MANUAL MINORS
A dislocation of the fifth metacarpal refers to the displacement of the base of the fifth metacarpal (the bone connecting to the pinky finger) from its articulation with the hamate bone in the wrist. This dislocation is rare and typically occurs due to direct trauma to the hand or falls onto a closed fist, causing pain, deformity, and difficulty moving the pinky finger.
Diagnosis
Diagnosis is made based on trauma history, with clinical signs of deformity, pain, and swelling on the back of the hand. X-rays are essential to confirm the dislocation and check for associated fractures.
Differential Diagnosis
Condition | Key Differences |
---|---|
Fifth metacarpal fracture | Deformity and pain localised to the shaft or head of the bone, with a visible fracture line on X-rays. |
Carpometacarpal joint dislocation | Affects the connection between the carpal and metacarpal bones, with visible displacement on imaging studies. |
Hand ligament sprain | Pain and swelling, but no bone displacement evident on X-rays. |
Tenosynovitis | Pain and stiffness without evidence of direct trauma or dislocation on imaging studies. |
Emergency Management
Immediate immobilisation of the affected hand to prevent further damage.
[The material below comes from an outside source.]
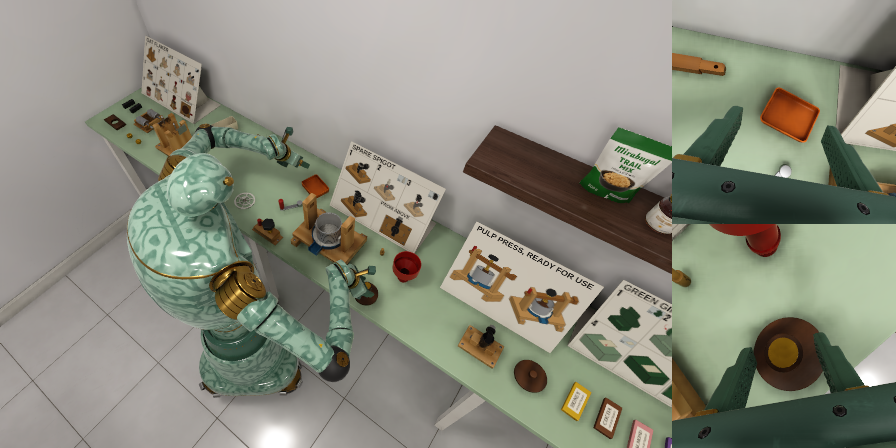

Administration of analgesics and anti-inflammatories for pain management.
Closed reduction of the dislocation under local anaesthesia or sedation to realign the fifth metacarpal.
Post-reduction X-ray to confirm successful realignment.
Application of a plaster cast or immobiliser to protect the reduced joint.
Definitive Treatment
After reduction, the patient should wear a splint or cast for 3-6 weeks, depending on the stability of the reduction. If instability or ligament damage is present, surgical fixation may be required to ensure proper alignment of the metacarpal. Post-reduction rehabilitation with physical therapy is crucial for regaining mobility and hand function.